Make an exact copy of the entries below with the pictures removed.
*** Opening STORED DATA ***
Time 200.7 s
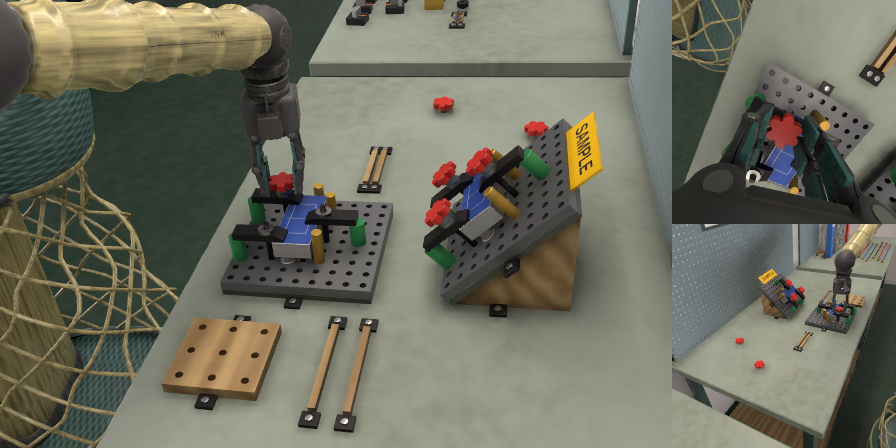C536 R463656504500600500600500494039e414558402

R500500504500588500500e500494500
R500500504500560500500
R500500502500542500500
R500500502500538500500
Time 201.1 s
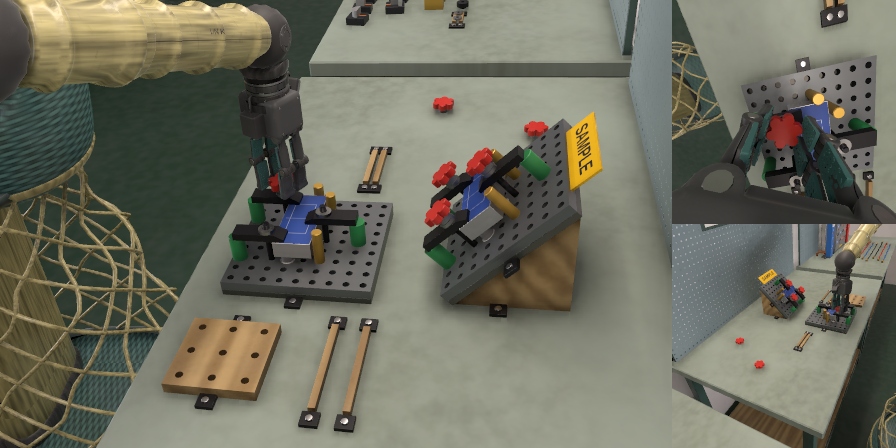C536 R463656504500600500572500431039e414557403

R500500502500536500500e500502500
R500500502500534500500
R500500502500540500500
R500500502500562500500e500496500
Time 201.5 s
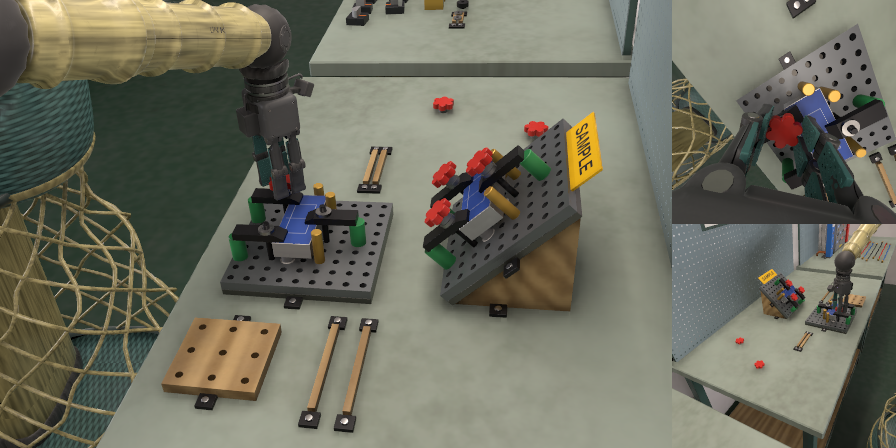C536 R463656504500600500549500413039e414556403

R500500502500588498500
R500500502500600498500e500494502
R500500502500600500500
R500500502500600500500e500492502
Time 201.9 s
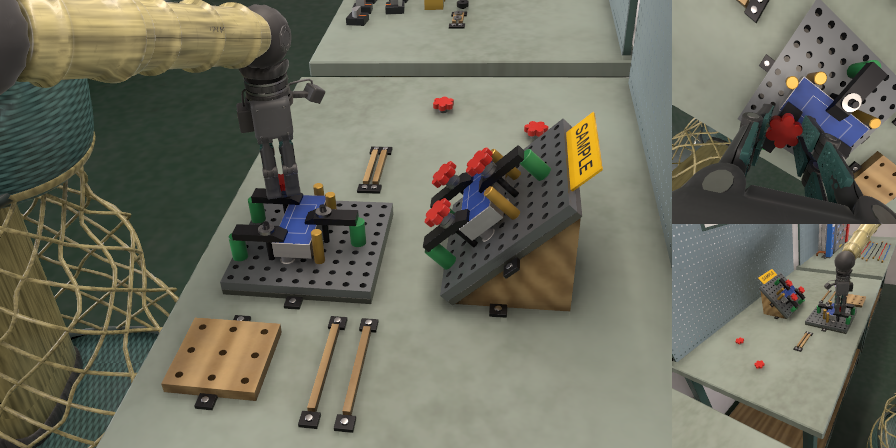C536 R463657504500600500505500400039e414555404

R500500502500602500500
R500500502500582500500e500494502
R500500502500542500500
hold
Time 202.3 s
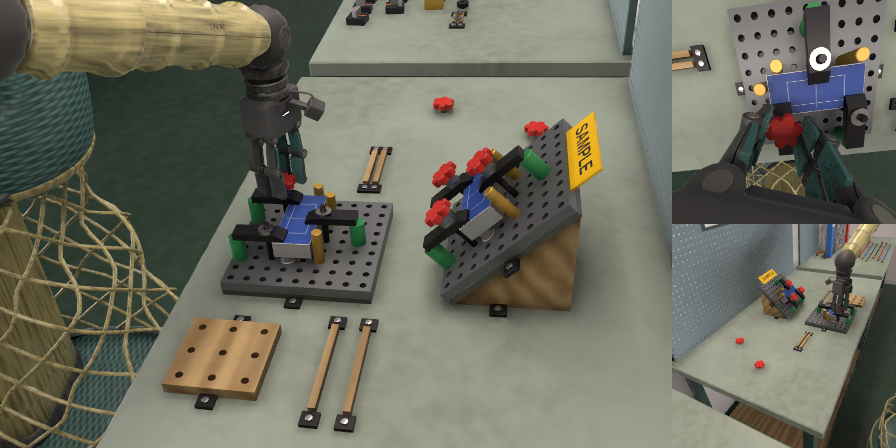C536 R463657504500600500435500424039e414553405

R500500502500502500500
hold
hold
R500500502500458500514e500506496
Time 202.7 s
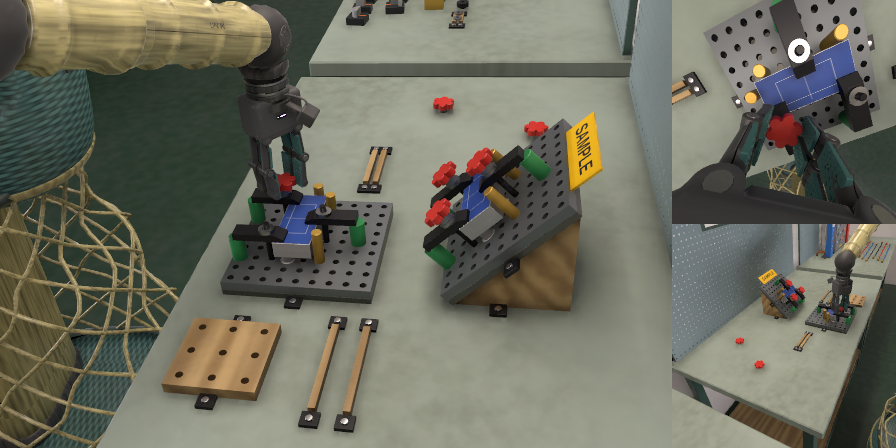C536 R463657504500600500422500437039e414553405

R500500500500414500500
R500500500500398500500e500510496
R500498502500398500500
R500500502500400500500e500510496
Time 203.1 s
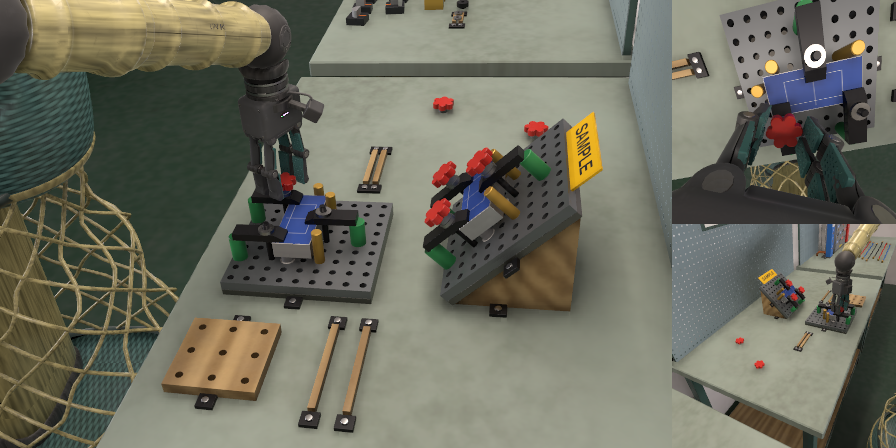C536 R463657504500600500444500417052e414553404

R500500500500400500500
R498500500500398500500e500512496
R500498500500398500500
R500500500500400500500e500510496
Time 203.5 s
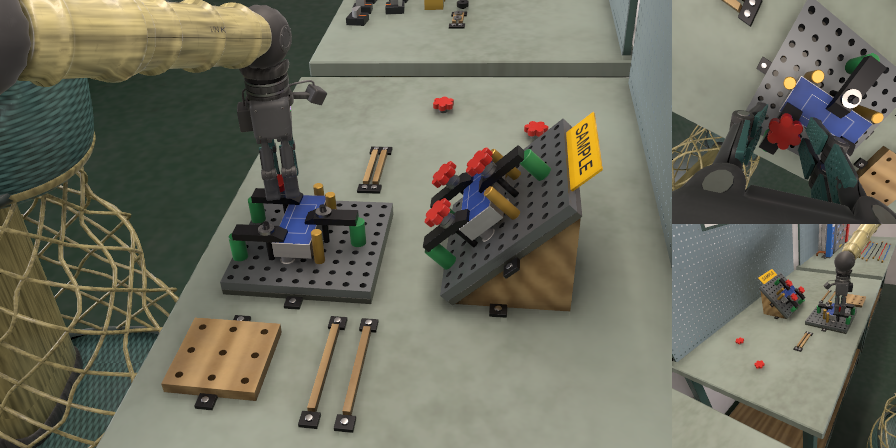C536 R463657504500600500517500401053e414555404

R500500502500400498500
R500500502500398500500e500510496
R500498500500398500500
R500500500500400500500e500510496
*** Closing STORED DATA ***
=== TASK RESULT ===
Time 200.7 s
C536 R463656504500600500600500494039e414558402

R500500504500588500500e500494500
R500500504500560500500
R500500502500542500500
R500500502500538500500
Time 201.1 s
C536 R463656504500600500572500431039e414557403

R500500502500536500500e500502500
R500500502500534500500
R500500502500540500500
R500500502500562500500e500496500
Time 201.5 s
C536 R463656504500600500549500413039e414556403

R500500502500588498500
R500500502500600498500e500494502
R500500502500600500500
R500500502500600500500e500492502
Time 201.9 s
C536 R463657504500600500505500400039e414555404

R500500502500602500500
R500500502500582500500e500494502
R500500502500542500500
hold
Time 202.3 s
C536 R463657504500600500435500424039e414553405

R500500502500502500500
hold
hold
R500500502500458500514e500506496
Time 202.7 s
C536 R463657504500600500422500437039e414553405

R500500500500414500500
R500500500500398500500e500510496
R500498502500398500500
R500500502500400500500e500510496
Time 203.1 s
C536 R463657504500600500444500417052e414553404

R500500500500400500500
R498500500500398500500e500512496
R500498500500398500500
R500500500500400500500e500510496
Time 203.5 s
C536 R463657504500600500517500401053e414555404

R500500502500400498500
R500500502500398500500e500510496
R500498500500398500500
R500500500500400500500e500510496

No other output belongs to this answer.